İşverenler arasında muvazaalı biçimde asıl işveren alt işveren ilişkisi kurulmasının önüne geçilmek amacıyla ... Kanununun 2 nci maddesinde bazı muvazaa kriterlerine yer verilmiştir. Muvazaa Borçlar Kanununda düzenlenmiş olup, tarafların üçüncü kişileri aldatmak amacıyla, kendi gerçek iradelerine uymayan, aralarında hüküm ve sonuç meydana getirmesini arzu etmedikleri, görünüşte bir anlaşma olarak tanımlanabilir. Muvazaada, taraflar arasında üçüncü kişileri aldatma kastı bulunmakta ve sözleşmedeki gerçek amaç gizlenmektedir. Muvazaa genel ispat kuralları ile ispat edilebilir. Bundan başka ... Kanununun 2 nci maddesinin yedinci fıkrasında sözü edilen hususların, aksi kanıtlanabilen adi kanunî karineler olduğu kabul edilmelidir.
5538 sayılı Yasa ile ... Kanununun 2 nci maddesine bazı fıkralar eklenmiş ve kamu kurum ve kuruluşlarıyla sermayesinin yarısından fazlasının kamuya ait olan ortaklıklara dair ayrık durumlar düzenlenmiştir. Ancak, maddenin diğer hükümleri değişikliğe tabi tutulmadığından, asıl işveren alt işveren ilişkisinin unsurları ve muvazaa öğeleri değişmemiştir.

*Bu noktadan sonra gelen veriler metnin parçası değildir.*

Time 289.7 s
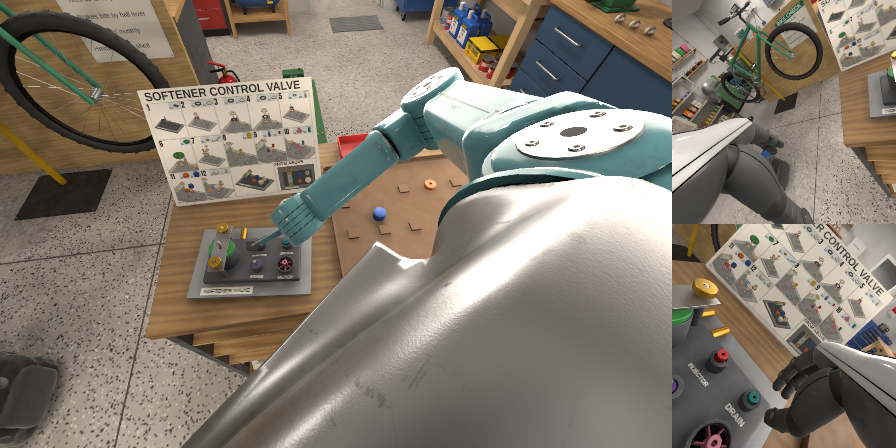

Yasal olarak verilmesi mümkün olmayan bir işin alt işverene bırakılması veya muvazaalı bir ilişki içine girilmesi halinde, işçilerin baştan itibaren asıl işverenin işçileri olarak işlem görecekleri 4857 sayılı Kanunun 2 nci maddesinin yedinci fıkrasında açık biçimde ifade edilmiştir. Kamu işverenleri bakımından farklı bir uygulamaya gidilmesi hukuken korunamaz. Muvazaaya dayanan bir ilişkide işçi, gerçek işverenin işçisi olmakla kıdem ve unvanının dışında bir kadro karşılığı çalışması ve diğer işçilerle aynı ücreti talep edememesi, ... Kanununun 5 inci maddesinde öngörülen eşitlik ilkesine aykırılık oluşturur. Yine koşulların oluşmasına rağmen işçinin toplu ... sözleşmesinden yararlanamaması, Anayasal temeli olan sendikal hakları engelleyen bir durumdur. Dairemizin kararları da bu doğrultudadır (Yargıtay 9.HD. 24.10.2008 gün 2008/ 33977 E, 2008/ 28424 K.).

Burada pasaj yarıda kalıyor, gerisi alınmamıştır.